Copy-pasting cryptographic code off the internet will not produce secure applications. Using a static IV compromises several reasons why CBC mode is better than ECB. If you are using a static key, you should probably consider generating random bytes using a secure random number generator instead of deriving the key from a short ASCII string. Also, there is absolutely no reason to use Triple DES instead of AES in new applications.
In principle, the for-next loop to generate the DES ABA key does seem correct. Note that you can provide DESede with a 16 byte key from Java 7 onwards, which amounts to the same thing.
That said, the code you've shown leaves a lot to be desired:
I is not secure:
the key is not generated by a Password Based Key Derivation Function (PBKDF) using the (password?) string
the key is composed of two keys instead of three (using a triple DES or TDEA with an ABA key)

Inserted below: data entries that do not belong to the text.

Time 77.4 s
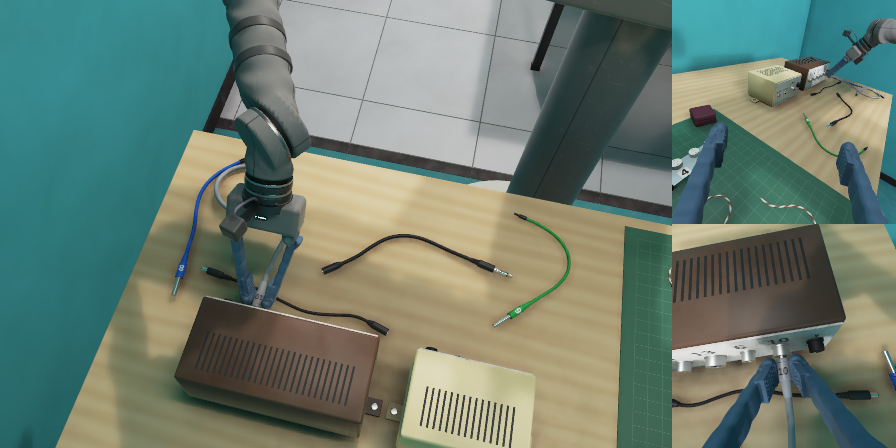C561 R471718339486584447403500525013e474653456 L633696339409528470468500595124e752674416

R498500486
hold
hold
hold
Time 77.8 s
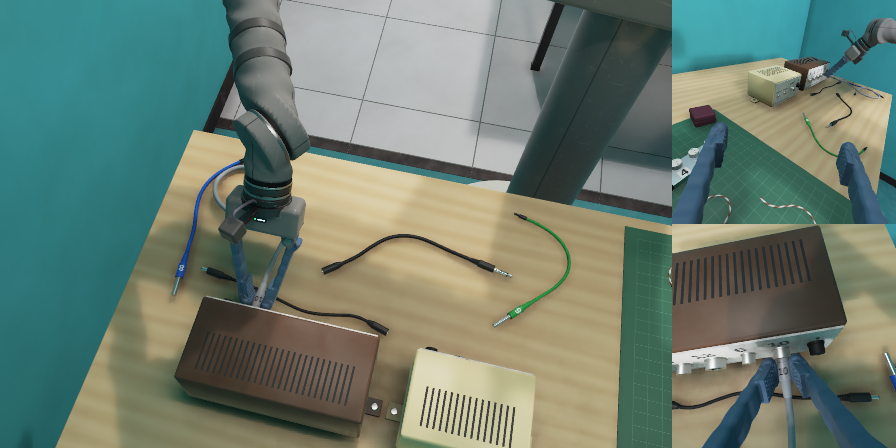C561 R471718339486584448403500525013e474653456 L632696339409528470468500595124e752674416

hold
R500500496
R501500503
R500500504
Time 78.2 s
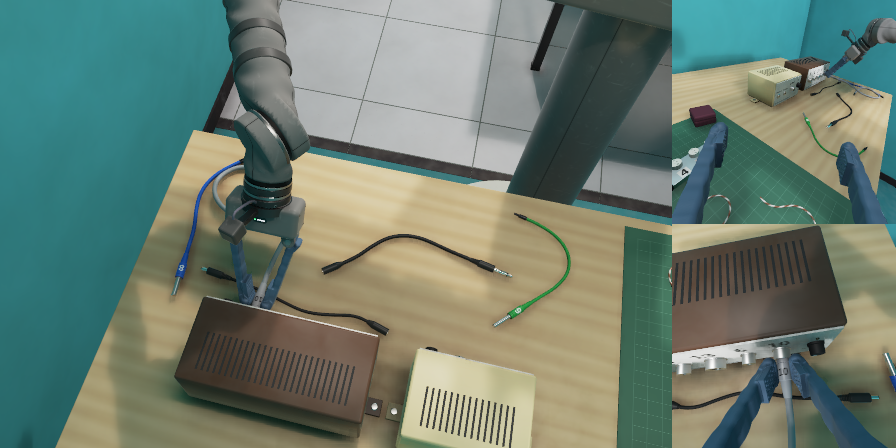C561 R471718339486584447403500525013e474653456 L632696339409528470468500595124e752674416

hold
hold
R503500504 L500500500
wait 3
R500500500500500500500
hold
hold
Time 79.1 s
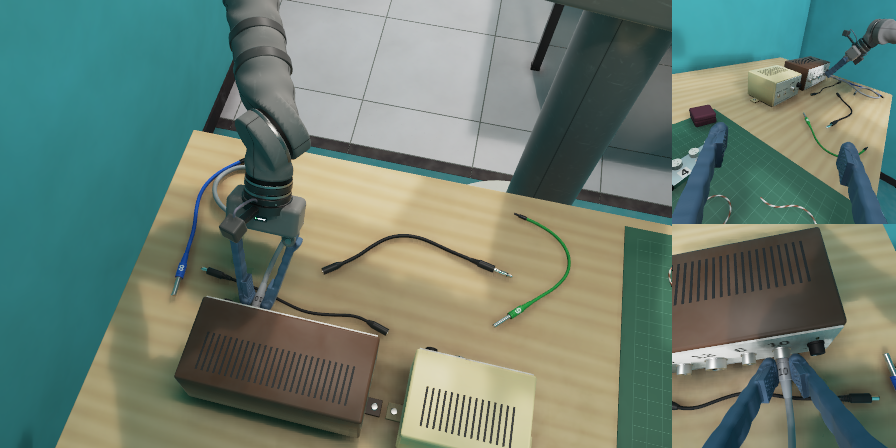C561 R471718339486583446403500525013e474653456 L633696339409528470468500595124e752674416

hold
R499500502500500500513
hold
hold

the IV is set to all zero's instead of being randomized
the "password" string is too short
Furthermore the following code mistakes can be seen:
using new sun.misc.BASE64Encoder() which is in the Sun proprietary packages (which can be removed or changed during any upgrade of the runtime)
throwing Exception for platform exceptions and runtime exceptions (not being able to decrypt is handled the same way as not being able to instantiate the Cipher)
requesting 24 bytes instead of 16 within the Arrays.copyOf() call (which seems to return 24 SHA-1 output while there are only 20 bytes)
To generate a 3DES 24 byte (168 bits used) DES ABC key from a password (like) String you should use PBKDF-2. Adding an authentication tag is also very important if man-in-the-middle attacks or padding oracle apply. It would be much secure and much more practical to upgrade to AES if you can control the algorithms being used as well.